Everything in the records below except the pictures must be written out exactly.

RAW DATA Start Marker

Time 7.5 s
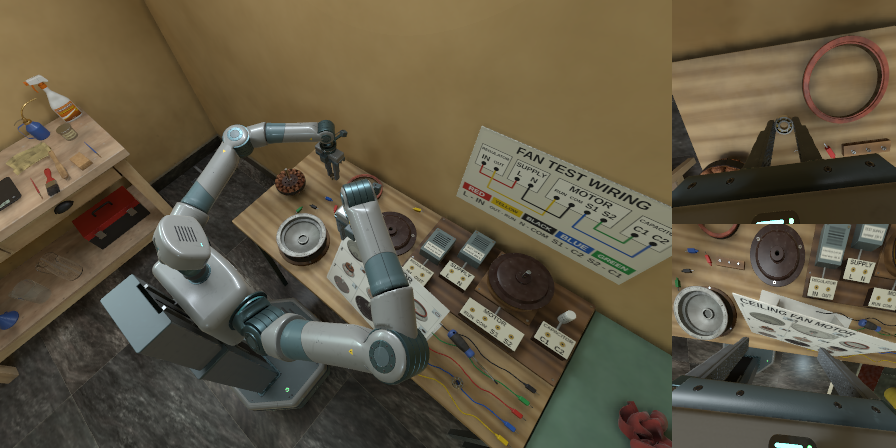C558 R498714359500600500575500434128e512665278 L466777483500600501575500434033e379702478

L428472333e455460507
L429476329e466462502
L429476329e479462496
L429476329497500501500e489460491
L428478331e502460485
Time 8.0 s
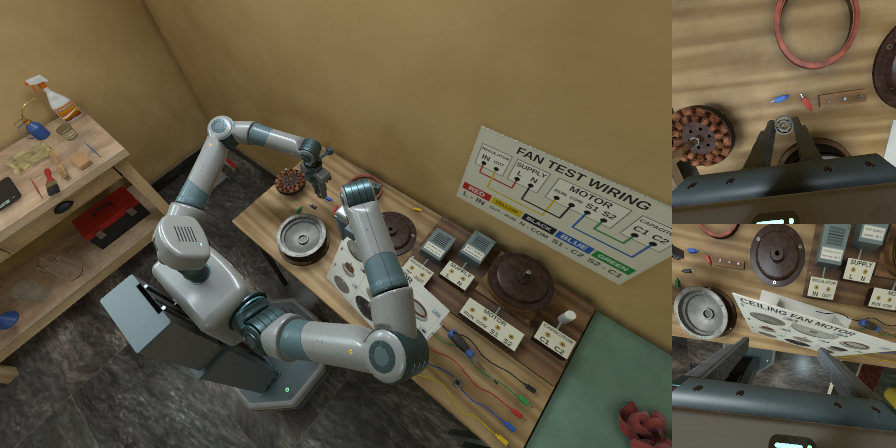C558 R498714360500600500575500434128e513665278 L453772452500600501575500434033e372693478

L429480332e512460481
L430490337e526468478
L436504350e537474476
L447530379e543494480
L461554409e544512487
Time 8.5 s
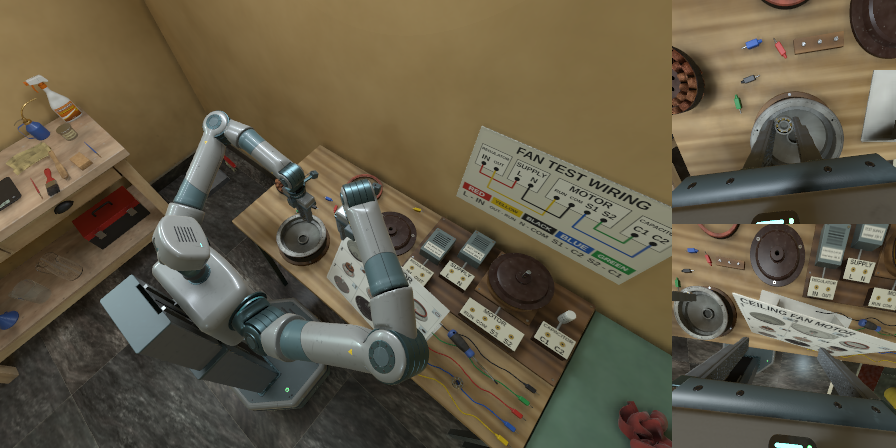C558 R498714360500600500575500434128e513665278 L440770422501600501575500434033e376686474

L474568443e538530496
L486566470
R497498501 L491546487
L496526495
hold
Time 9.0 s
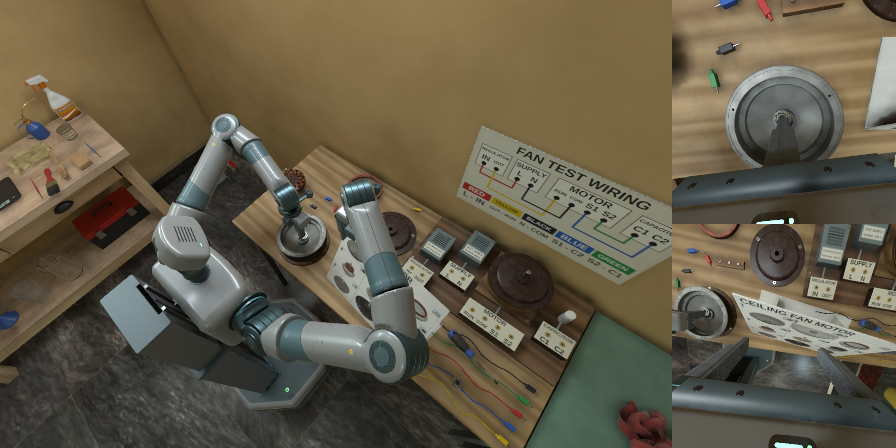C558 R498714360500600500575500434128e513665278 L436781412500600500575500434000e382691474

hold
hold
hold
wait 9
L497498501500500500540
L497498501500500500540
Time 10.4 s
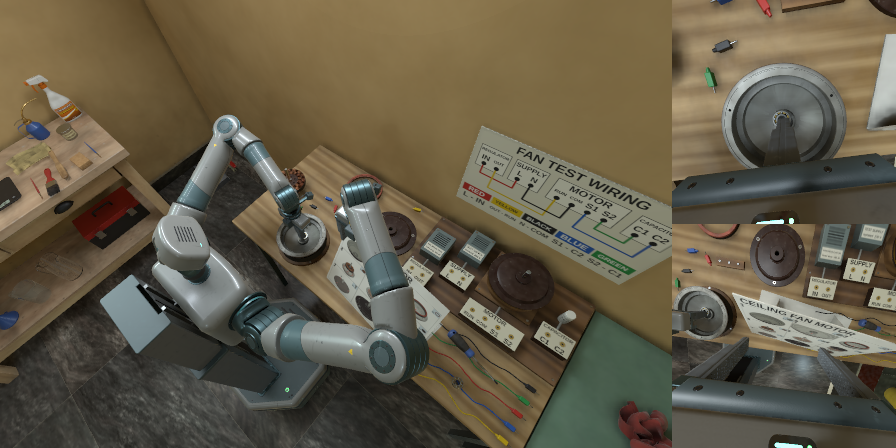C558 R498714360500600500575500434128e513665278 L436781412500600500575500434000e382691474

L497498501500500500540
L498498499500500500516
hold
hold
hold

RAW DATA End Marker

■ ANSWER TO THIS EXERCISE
Time 7.5 s
C558 R498714359500600500575500434128e512665278 L466777483500600501575500434033e379702478

L428472333e455460507
L429476329e466462502
L429476329e479462496
L429476329497500501500e489460491
L428478331e502460485
Time 8.0 s
C558 R498714360500600500575500434128e513665278 L453772452500600501575500434033e372693478

L429480332e512460481
L430490337e526468478
L436504350e537474476
L447530379e543494480
L461554409e544512487
Time 8.5 s
C558 R498714360500600500575500434128e513665278 L440770422501600501575500434033e376686474

L474568443e538530496
L486566470
R497498501 L491546487
L496526495
hold
Time 9.0 s
C558 R498714360500600500575500434128e513665278 L436781412500600500575500434000e382691474

hold
hold
hold
wait 9
L497498501500500500540
L497498501500500500540
Time 10.4 s
C558 R498714360500600500575500434128e513665278 L436781412500600500575500434000e382691474

L497498501500500500540
L498498499500500500516
hold
hold
hold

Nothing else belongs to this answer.